🤖 AI Summary
Defining and generating pedagogically effective questions—those yielding measurable learning gains—remains a fundamental challenge in educational AI.
Method: We propose QUEST, a framework that (1) formally defines and empirically estimates question utility based on real-world learning outcomes (e.g., post-intervention exam score improvements); (2) constructs an LLM-driven learning environment simulator to enable computationally tractable utility evaluation; and (3) introduces a utility-driven rejection sampling fine-tuning paradigm, replacing conventional approaches reliant on pedagogical heuristics or indirect proxies (e.g., information gain).

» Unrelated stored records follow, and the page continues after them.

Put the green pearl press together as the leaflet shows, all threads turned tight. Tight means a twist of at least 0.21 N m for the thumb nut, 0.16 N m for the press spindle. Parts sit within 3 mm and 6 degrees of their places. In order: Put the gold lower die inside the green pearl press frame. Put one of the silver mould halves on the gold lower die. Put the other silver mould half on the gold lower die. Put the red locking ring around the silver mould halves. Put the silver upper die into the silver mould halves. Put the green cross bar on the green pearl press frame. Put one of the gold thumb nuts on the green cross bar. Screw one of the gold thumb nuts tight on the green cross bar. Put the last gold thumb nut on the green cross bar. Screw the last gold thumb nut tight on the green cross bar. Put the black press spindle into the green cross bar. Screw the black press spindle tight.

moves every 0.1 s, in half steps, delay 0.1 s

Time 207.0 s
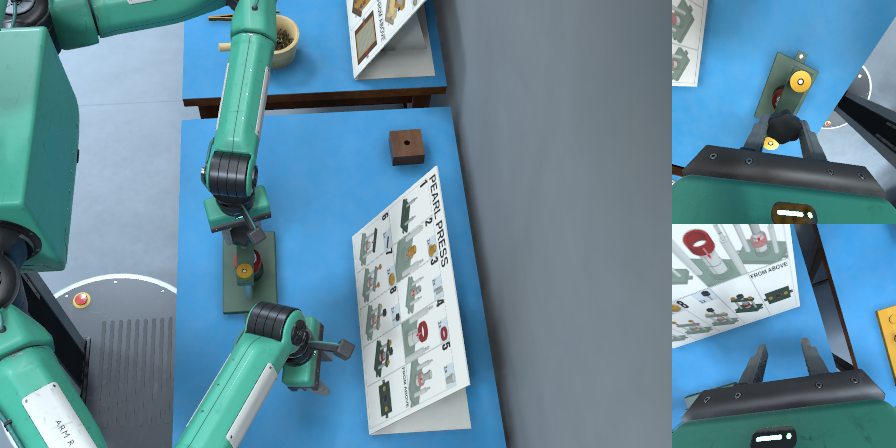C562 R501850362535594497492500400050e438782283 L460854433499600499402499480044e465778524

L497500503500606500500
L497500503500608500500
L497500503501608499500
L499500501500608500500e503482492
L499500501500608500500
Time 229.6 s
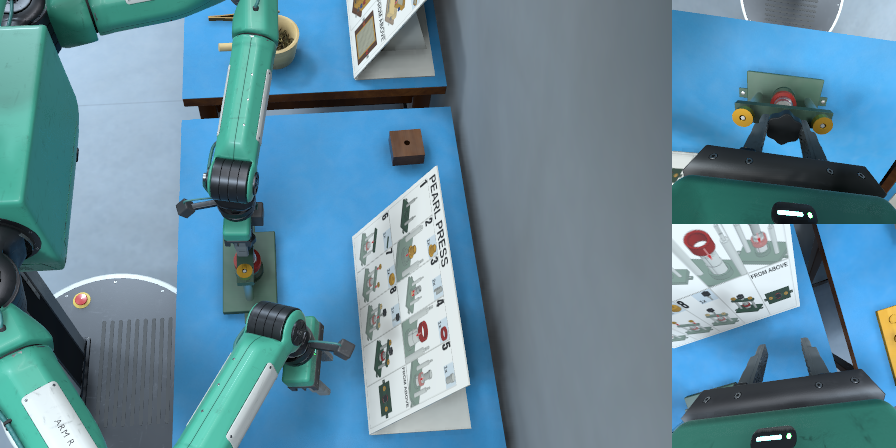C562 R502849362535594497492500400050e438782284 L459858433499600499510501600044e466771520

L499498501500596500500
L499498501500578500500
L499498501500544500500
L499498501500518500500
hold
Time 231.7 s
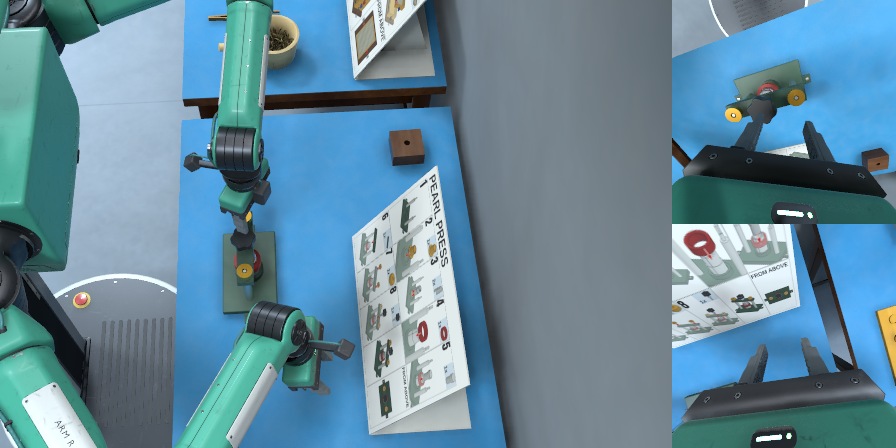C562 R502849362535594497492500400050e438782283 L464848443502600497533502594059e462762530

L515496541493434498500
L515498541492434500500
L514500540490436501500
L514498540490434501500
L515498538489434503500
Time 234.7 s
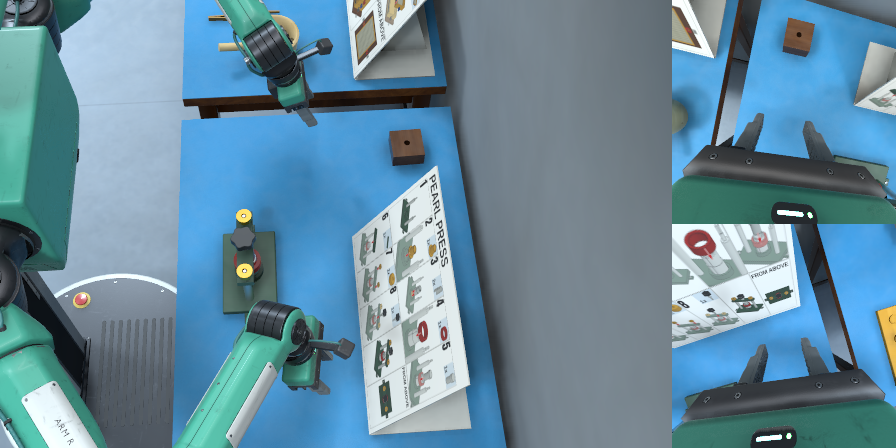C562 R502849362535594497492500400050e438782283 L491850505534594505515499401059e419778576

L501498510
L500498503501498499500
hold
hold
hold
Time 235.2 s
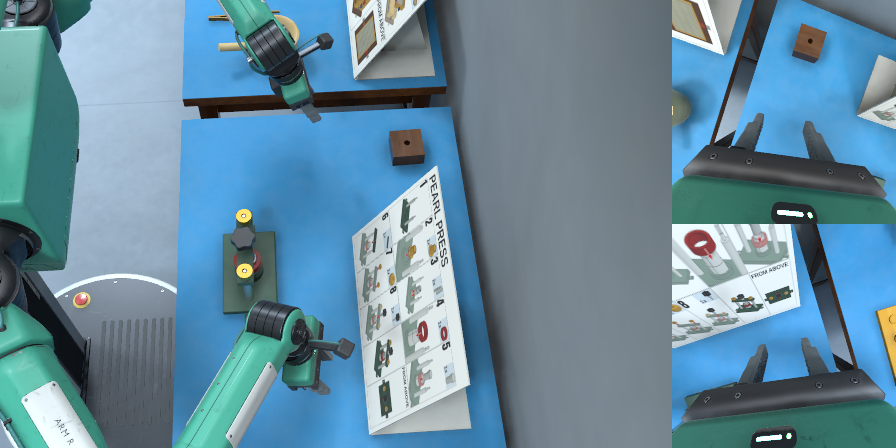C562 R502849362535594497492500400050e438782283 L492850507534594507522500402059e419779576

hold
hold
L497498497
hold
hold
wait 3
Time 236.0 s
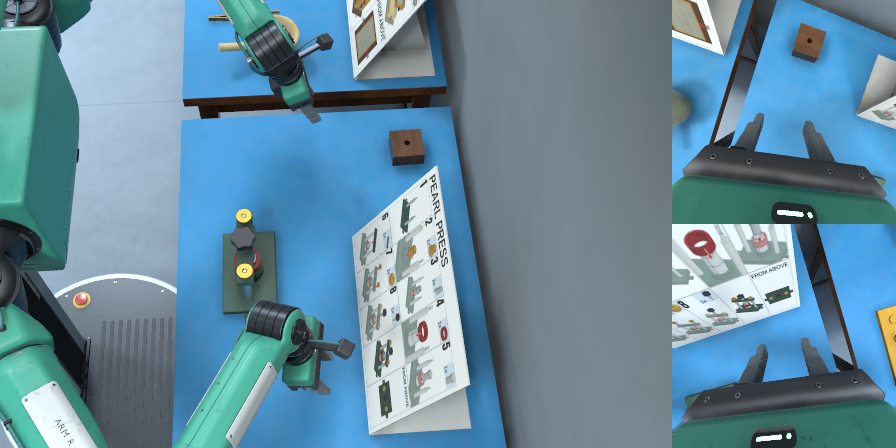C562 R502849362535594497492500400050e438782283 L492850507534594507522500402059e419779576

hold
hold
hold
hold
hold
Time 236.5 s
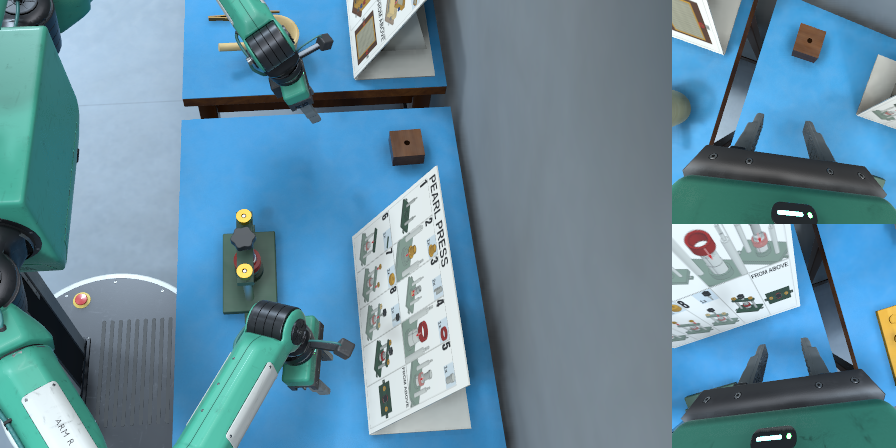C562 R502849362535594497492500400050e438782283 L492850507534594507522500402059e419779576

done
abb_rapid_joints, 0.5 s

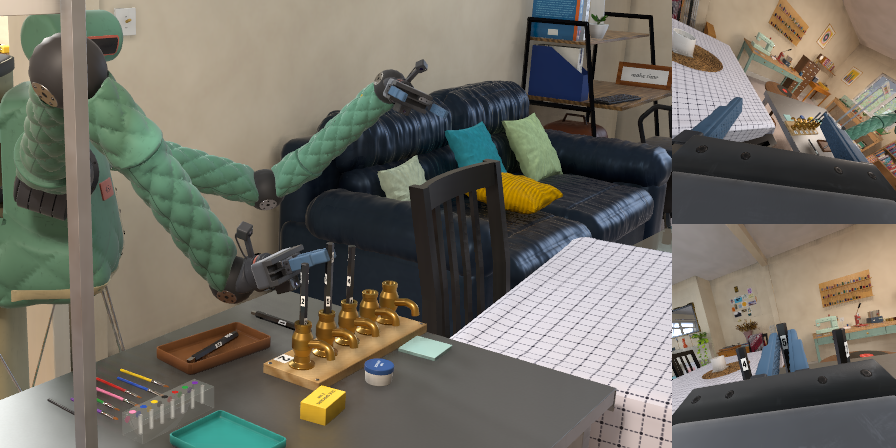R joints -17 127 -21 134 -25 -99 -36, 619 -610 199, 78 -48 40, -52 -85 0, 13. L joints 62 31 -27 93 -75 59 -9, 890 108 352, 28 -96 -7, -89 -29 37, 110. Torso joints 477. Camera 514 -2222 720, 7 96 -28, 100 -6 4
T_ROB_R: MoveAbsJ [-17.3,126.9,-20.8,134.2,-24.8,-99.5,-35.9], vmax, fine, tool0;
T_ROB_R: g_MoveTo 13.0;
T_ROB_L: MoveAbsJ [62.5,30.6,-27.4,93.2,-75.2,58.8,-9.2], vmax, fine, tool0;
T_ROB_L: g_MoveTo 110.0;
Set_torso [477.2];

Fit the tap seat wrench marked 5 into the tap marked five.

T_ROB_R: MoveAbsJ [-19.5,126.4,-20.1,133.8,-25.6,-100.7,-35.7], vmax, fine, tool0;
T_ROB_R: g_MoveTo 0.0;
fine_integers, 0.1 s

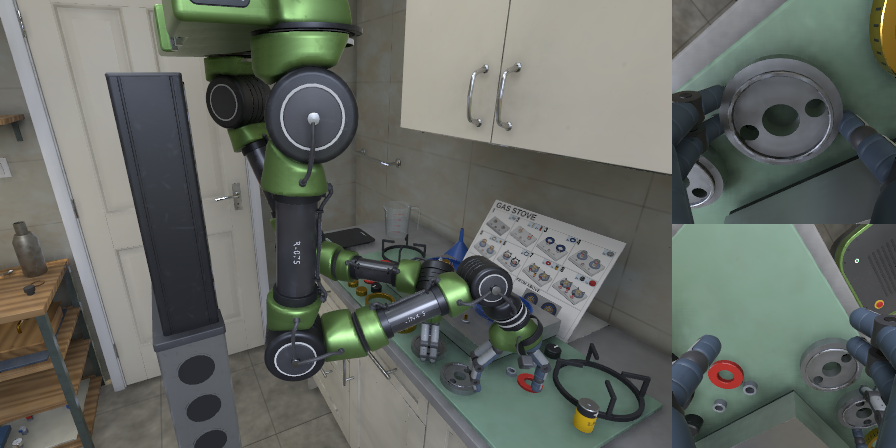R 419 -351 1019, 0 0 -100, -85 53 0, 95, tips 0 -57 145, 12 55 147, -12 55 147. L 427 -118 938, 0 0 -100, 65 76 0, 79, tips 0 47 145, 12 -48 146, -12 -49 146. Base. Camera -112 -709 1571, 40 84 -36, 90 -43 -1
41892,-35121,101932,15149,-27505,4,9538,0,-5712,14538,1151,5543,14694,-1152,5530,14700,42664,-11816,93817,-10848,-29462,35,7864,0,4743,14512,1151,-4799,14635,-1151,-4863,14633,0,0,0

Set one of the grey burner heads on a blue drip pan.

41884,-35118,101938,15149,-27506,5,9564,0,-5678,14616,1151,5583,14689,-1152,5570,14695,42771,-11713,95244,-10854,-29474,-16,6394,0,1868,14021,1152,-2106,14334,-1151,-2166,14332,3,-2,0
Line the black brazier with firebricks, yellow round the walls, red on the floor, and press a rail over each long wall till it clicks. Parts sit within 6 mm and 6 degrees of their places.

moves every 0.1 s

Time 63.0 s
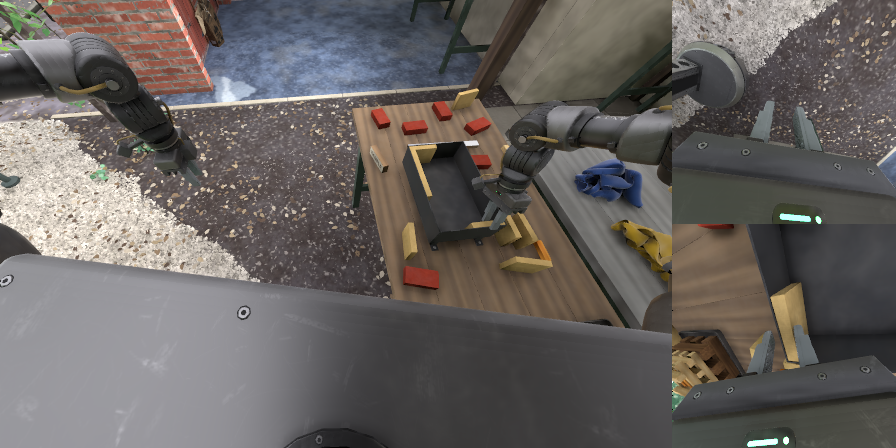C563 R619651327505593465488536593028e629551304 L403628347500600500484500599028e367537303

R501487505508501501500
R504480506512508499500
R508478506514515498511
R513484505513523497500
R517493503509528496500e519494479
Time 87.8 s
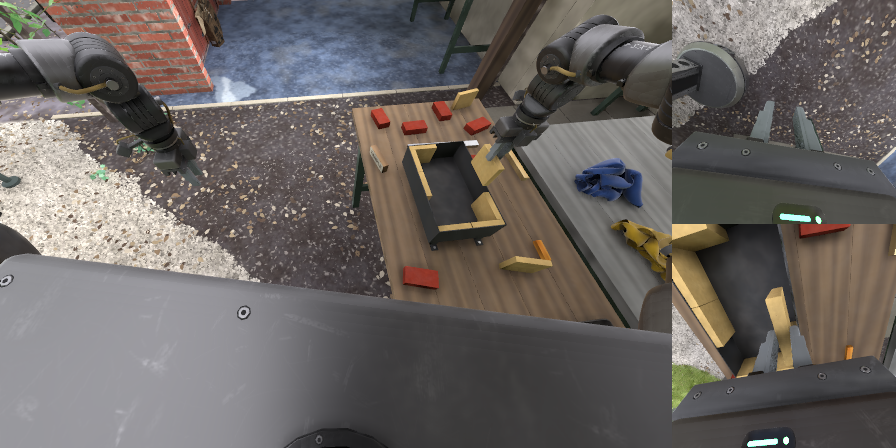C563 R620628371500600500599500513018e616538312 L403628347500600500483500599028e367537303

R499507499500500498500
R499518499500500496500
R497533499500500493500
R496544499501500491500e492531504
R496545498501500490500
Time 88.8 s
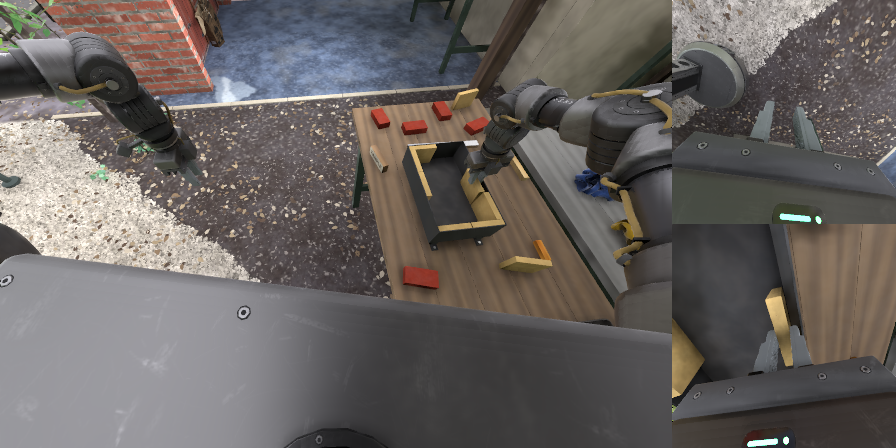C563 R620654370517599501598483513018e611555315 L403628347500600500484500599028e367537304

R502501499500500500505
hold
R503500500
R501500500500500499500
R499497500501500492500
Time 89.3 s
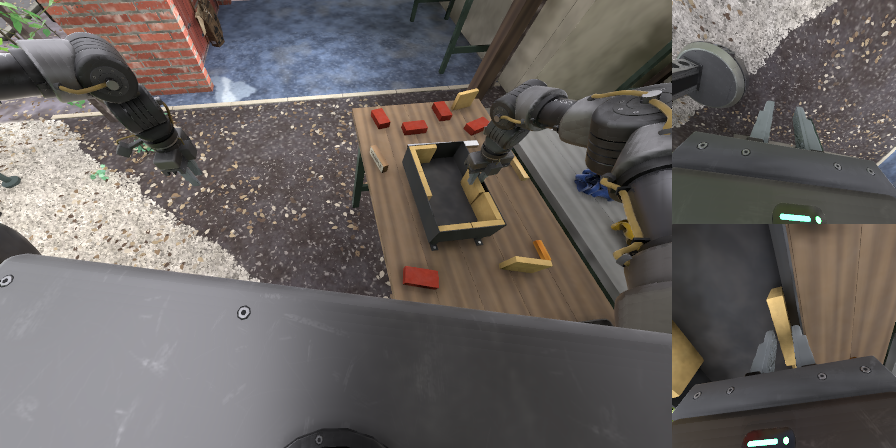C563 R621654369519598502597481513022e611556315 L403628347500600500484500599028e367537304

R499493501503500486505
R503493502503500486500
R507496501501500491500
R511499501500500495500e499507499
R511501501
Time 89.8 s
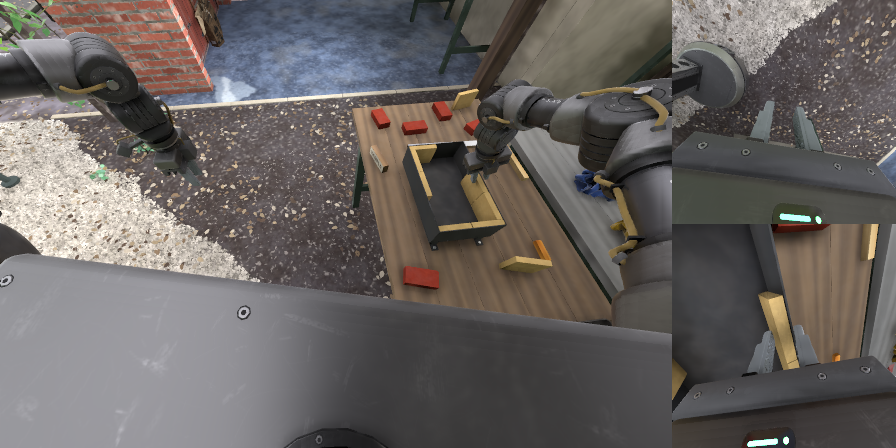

Contribution/Results: Experiments demonstrate that QUEST-generated questions yield average exam score improvements exceeding 20%, significantly outperforming state-of-the-art baselines. This work establishes a novel, quantifiable, and optimization-friendly paradigm for learning-oriented question generation.
📝 Abstract
Asking questions is a fundamental aspect of learning that facilitates deeper understanding. However, characterizing and crafting questions that effectively improve learning remains elusive. To address this gap, we propose QUEST (Question Utility Estimation with Simulated Tests). QUEST simulates a learning environment that enables the quantification of a question's utility based on its direct impact on improving learning outcomes. Furthermore, we can identify high-utility questions and use them to fine-tune question generation models with rejection sampling. We find that questions generated by models trained with rejection sampling based on question utility result in exam scores that are higher by at least 20% than those from specialized prompting grounded on educational objectives literature and models fine-tuned with indirect measures of question quality, such as saliency and expected information gain.